Tuesday, March 5, 2013

Recitation in the Homeschool

So picking up from last time, how might we incorporate recitation into our days?

Again, I'm thinking here not just of memory work (which she deals with in the next section and which I do want to chat about another time), but also of reading aloud beautifully.  In many ways, there is obviously going to be some crossover in how we might practice the two.  We already do quite a bit of gentle memorization here, but the skill of elocution, the preparation of a piece to share, the interpretation of a poem or passage for a listening audience--I haven't incorporated these formally at all so far, so that's what I want to consider here.  My two oldest were early readers, so our homeschool schedule doesn't involve phonics practice or reading lessons...and because of that, I have been wondering whether they are having enough practice reading aloud.  I considered adding a "read aloud" checkbox as part of our daily work, but their reading has taken off so well that it just hasn't been a priority for me.  But I think now is a great time to throw in some elocution practice.  And what's elocution without an audience?  So this is all quite timely.
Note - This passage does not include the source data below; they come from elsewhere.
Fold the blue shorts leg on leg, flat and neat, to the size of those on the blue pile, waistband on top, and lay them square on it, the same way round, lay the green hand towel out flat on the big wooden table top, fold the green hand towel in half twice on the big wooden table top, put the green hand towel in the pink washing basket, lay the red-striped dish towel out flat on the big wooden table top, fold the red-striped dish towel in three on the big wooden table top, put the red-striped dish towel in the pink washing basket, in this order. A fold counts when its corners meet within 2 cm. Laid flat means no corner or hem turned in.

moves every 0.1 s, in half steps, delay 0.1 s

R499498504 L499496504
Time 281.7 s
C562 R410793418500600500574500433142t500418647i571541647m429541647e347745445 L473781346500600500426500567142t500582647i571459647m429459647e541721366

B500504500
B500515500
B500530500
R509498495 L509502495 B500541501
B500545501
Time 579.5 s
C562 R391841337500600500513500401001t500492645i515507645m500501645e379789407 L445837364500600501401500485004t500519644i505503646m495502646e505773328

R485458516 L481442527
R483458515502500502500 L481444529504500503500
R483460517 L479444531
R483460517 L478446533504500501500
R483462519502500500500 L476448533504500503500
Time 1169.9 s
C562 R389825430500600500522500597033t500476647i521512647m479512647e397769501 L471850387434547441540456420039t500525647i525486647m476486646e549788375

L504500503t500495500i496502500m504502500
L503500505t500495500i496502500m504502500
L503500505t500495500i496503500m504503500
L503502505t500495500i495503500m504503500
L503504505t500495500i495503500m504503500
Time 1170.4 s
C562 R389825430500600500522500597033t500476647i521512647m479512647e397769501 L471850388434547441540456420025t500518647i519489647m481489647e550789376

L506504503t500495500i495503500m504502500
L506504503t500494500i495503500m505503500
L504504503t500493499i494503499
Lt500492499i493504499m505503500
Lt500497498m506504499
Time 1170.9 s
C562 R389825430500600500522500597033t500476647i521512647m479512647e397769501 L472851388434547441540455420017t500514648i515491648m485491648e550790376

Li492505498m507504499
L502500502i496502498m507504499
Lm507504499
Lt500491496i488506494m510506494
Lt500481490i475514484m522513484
So how might recitation look in a homeschool?

:: A weekly teatime or group learning time at which family members can recite a poem or passage, either one they have memorized or one that they would simply like to read for the group.  This is reminiscent of Mr. Burrell's suggestion at the end of his article:
"Parents should put aside one hour a month (only an hour), when all the family can gather round the fire, and you can hear some of the pieces that have been learnt. Why should not the father and elder brothers take an interest in such things? Is it all to be left to the mother's taste and care? You do not know the pleasure that you give, the lessons you will learn, the lessons you may teach, the talents you foster, by a word or two of quiet discriminating praise, or by a sympathetic silence."
:: The same thing could be done with a homeschool group, maybe as a quarterly activity or as part of a park day or nature study outing.  You might even choose something appropriate for the change in seasons and do the recitations outdoors.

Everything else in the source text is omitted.